Rising inequality in Asia, 1990-2008 but falling inequality in Sub-Saharan Africa over the same time period.

And inequality in Latin America rose slightly 1990-2008 but fell between 2000-2008 and inequality was static in the Middle East and North Africa.

Ortiz and Cummins list a long set of countries where inequality significantly fell between 2000-2008. For example, inequality fell by more than 3 points in Thailand, Malaysia; Brazil, Peru, Argentina, Chile; Lesotho, Malawi, Ethiopia, Burundi, Mali, Sierra Leone, Burkina Faso, Uganda, Nigeria, Gabon.

However, a new paper by Chilean Economist Gabriel Jose Gabriel Palma does a detailed study of within country inequality between 1985 vs 2005 suggesting the gini hides as much as it reveals.

Instead we need to look at each 10% of the population and what they get.

He finds that there is now a surprising similar picture in most countries, noting:

1. The great majority of regions and countries have a relatively similar distribution of income inequality because countries with low inequality at the outset (1985) have got more unequal and countries with high-inequality have got slightly more equal.

2. The middle classes generally get half of the economic pie wherever you look and the middle classes are incredibly successful about protecting their half.

3. Politics is increasingly a fight for the remaining half between the richest 10% and poorest 40% meaning the other half of the distribution is increasingly ‘up for grabs’ between the very rich and the very poor and who can win over the middle classes.

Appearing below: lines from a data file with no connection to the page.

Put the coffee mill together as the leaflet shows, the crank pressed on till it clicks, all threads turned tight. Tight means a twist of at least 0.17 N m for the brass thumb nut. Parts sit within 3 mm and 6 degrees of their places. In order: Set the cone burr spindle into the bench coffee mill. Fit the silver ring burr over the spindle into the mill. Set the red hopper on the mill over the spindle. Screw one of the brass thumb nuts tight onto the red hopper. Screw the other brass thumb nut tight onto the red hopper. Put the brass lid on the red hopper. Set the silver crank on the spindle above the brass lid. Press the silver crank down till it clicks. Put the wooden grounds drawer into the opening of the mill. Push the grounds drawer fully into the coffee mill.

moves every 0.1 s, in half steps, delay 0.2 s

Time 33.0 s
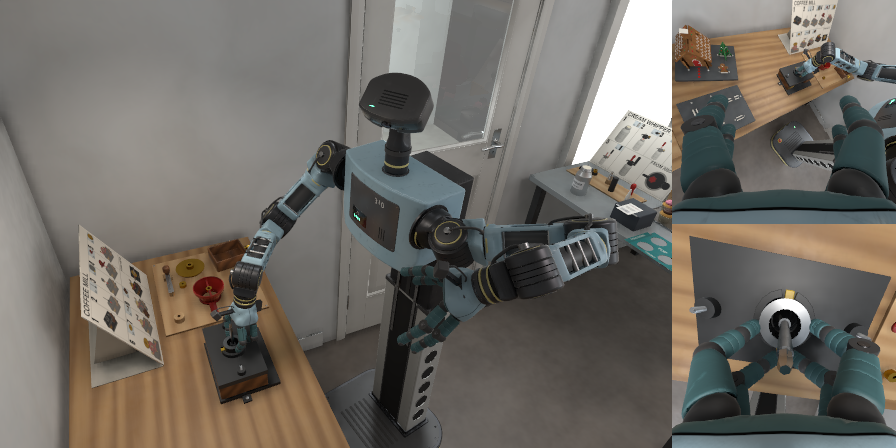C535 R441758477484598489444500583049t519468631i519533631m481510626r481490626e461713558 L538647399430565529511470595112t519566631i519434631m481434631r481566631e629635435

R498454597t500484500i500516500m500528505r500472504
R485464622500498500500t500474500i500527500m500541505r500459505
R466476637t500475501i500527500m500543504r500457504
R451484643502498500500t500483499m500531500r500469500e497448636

This might begin to explain some of the recent declines in inequality in Latin America as suggested in a paper by Birdsall et al., who argue that ‘social democratic’ regimes (eg Brazil, Chile and Uruguay) are more likely to reduce inequality than ‘left populist’ (eg Argentina, Bolivia, Ecuador, Nicaragua and Venezuela) and both are more likely to reduce inequality that non-left regimes (eg Colombia, Costa Rica Mexico, Peru) and that this is largely due to more social spending and more progressive spending especially so in the social democratic regimes (eg spending on cash transfers targeted to the poorest and greater increases in spending on health and education and increases in spending on basic services – in particular in education, greater increases in spending on primary and secondary schooling rather than on public universities.

These social democrats have strong support in the middle classes and this throws up the question posed by Birdsall et al:

Might the growing middle classes in countries like Chile and Brazil help lock in leftist social democratic political regimes (whether because or despite its concentration in the top quintile of households)?  There is no evidence that a large middle class is necessary let alone sufficient to these regimes.  But a growing global middle class does seem likely to reinforce effective government that manages moderate redistribution while retaining investor confidence in the likelihood of continuing growth and price stability. Put another way: When is the middle class large enough to become politically salient in supporting or at least tolerating the kind of social and other distributive policies that are good for them but turn out to be good for the poor—for example universal public education?

Food for thought – the middle classes as the new revolutionaries?